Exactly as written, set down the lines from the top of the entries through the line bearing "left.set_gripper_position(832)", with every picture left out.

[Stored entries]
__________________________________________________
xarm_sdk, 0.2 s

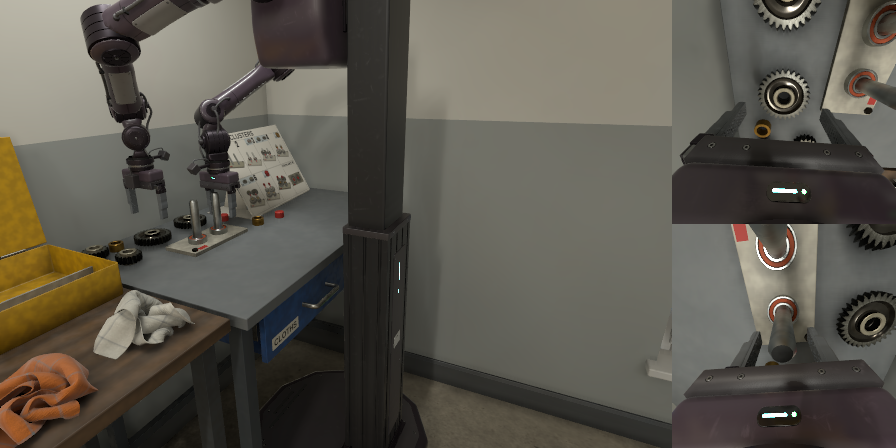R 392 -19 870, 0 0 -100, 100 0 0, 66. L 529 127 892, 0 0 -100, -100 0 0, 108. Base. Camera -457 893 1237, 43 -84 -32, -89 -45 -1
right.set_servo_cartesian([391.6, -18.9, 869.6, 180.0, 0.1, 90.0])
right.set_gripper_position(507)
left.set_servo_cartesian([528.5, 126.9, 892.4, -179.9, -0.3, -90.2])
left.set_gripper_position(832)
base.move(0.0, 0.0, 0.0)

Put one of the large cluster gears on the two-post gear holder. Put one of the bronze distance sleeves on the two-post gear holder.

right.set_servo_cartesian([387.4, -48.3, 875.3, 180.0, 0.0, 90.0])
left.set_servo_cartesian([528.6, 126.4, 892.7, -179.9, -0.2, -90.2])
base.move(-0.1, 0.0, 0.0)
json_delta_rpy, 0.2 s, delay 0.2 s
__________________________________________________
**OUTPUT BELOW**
xarm_sdk, 0.2 s

R 392 -19 870, 0 0 -100, 100 0 0, 66. L 529 127 892, 0 0 -100, -100 0 0, 108. Base. Camera -457 893 1237, 43 -84 -32, -89 -45 -1
right.set_servo_cartesian([391.6, -18.9, 869.6, 180.0, 0.1, 90.0])
right.set_gripper_position(507)
left.set_servo_cartesian([528.5, 126.9, 892.4, -179.9, -0.3, -90.2])
left.set_gripper_position(832)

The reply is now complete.